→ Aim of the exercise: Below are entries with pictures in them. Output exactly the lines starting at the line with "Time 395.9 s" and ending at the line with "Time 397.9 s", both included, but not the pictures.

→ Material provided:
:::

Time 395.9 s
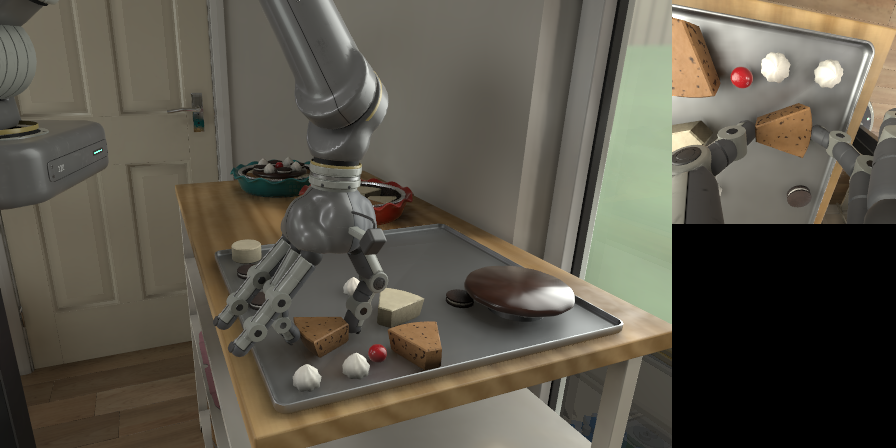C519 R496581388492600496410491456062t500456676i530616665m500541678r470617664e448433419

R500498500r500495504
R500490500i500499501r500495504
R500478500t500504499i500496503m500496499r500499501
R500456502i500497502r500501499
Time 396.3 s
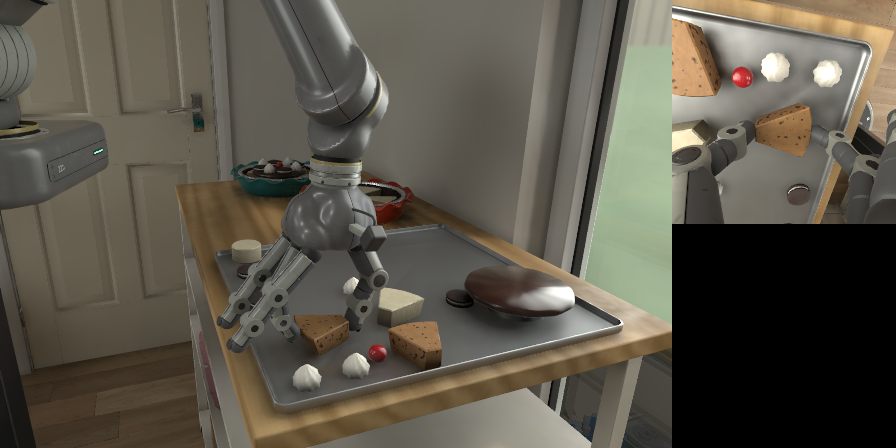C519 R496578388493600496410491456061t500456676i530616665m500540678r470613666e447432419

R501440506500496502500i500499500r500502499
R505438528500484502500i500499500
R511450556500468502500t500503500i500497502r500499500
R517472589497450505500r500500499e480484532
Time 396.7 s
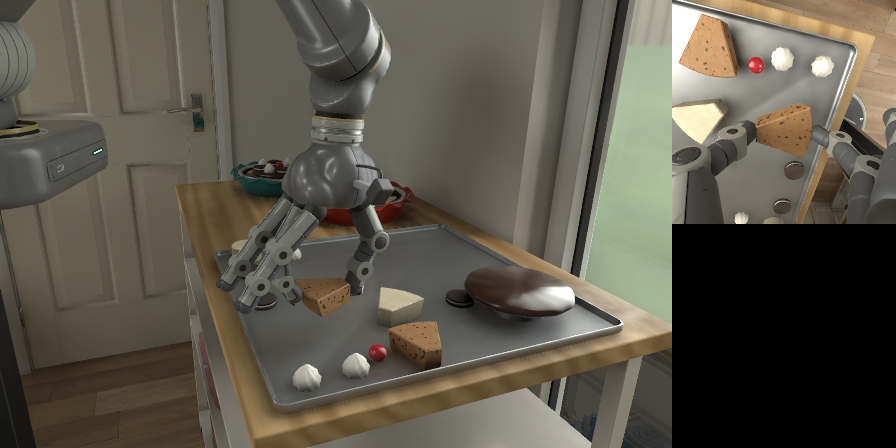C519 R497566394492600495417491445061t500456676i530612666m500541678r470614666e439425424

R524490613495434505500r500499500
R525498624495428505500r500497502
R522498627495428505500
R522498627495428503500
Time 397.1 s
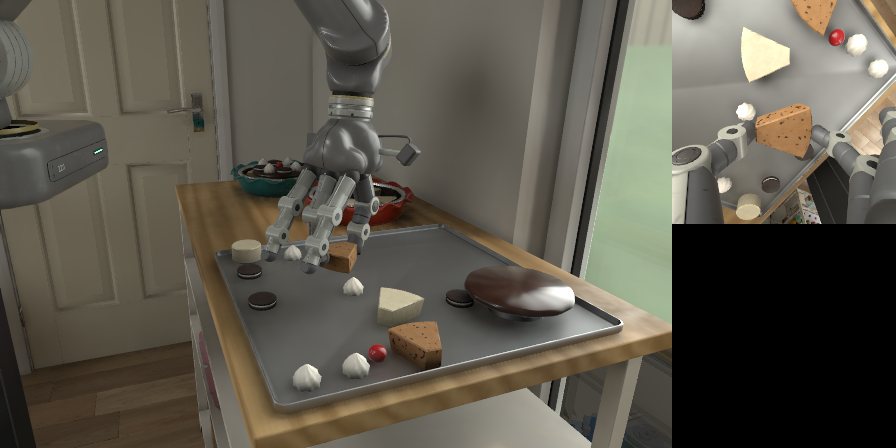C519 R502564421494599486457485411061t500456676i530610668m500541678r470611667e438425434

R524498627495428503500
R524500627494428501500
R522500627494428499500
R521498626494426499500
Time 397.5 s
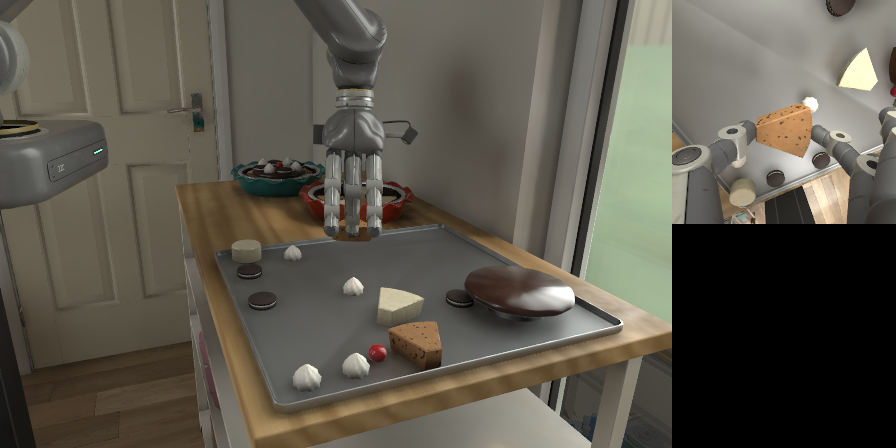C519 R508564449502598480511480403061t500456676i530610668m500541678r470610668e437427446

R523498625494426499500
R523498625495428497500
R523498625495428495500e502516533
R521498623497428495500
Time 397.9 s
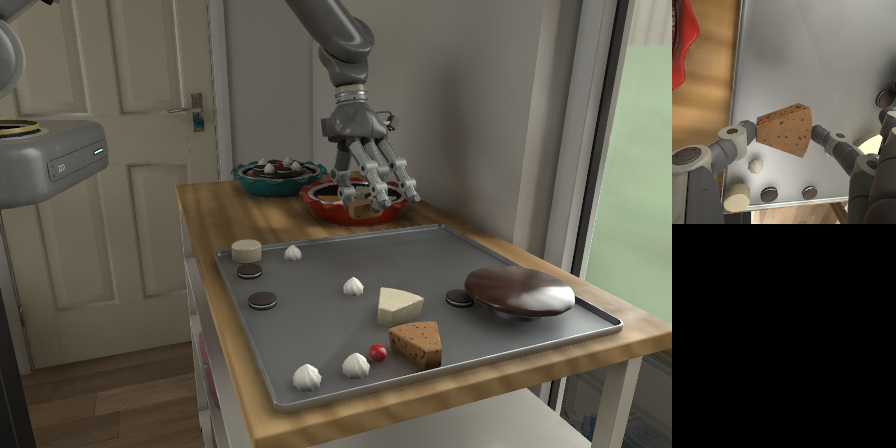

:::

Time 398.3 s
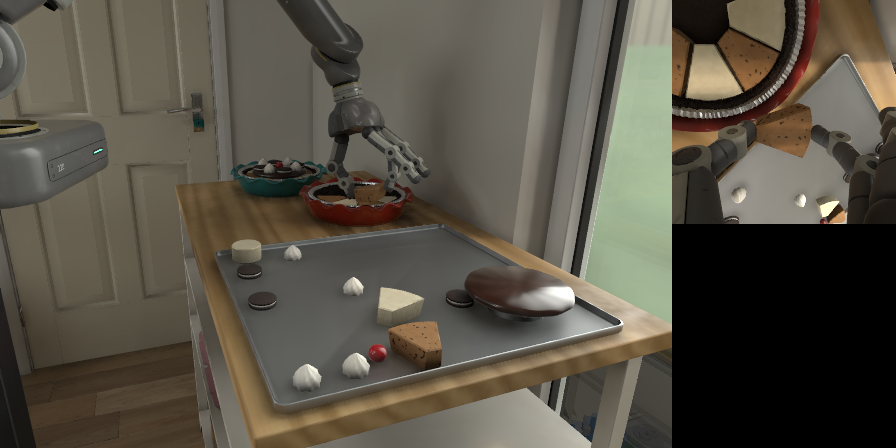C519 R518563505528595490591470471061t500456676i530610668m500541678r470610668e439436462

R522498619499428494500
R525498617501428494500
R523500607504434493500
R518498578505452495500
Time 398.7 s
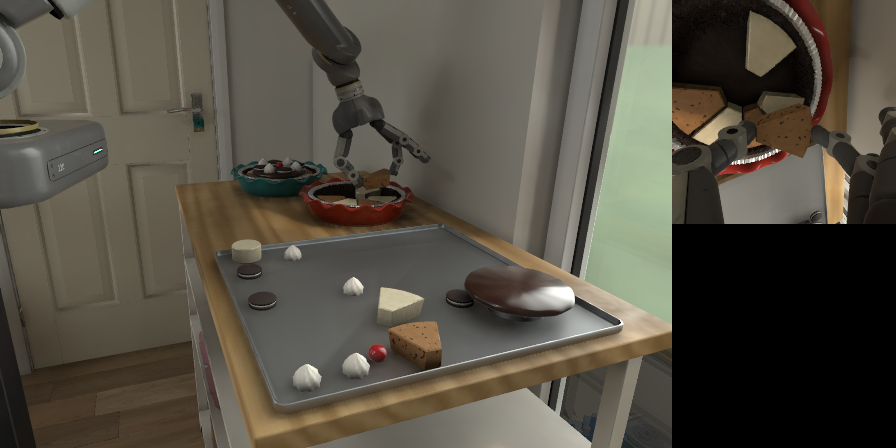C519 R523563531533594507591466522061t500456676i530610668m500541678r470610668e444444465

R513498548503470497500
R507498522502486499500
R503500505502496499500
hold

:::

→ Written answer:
Time 395.9 s
C519 R496581388492600496410491456062t500456676i530616665m500541678r470617664e448433419

R500498500r500495504
R500490500i500499501r500495504
R500478500t500504499i500496503m500496499r500499501
R500456502i500497502r500501499
Time 396.3 s
C519 R496578388493600496410491456061t500456676i530616665m500540678r470613666e447432419

R501440506500496502500i500499500r500502499
R505438528500484502500i500499500
R511450556500468502500t500503500i500497502r500499500
R517472589497450505500r500500499e480484532
Time 396.7 s
C519 R497566394492600495417491445061t500456676i530612666m500541678r470614666e439425424

R524490613495434505500r500499500
R525498624495428505500r500497502
R522498627495428505500
R522498627495428503500
Time 397.1 s
C519 R502564421494599486457485411061t500456676i530610668m500541678r470611667e438425434

R524498627495428503500
R524500627494428501500
R522500627494428499500
R521498626494426499500
Time 397.5 s
C519 R508564449502598480511480403061t500456676i530610668m500541678r470610668e437427446

R523498625494426499500
R523498625495428497500
R523498625495428495500e502516533
R521498623497428495500
Time 397.9 s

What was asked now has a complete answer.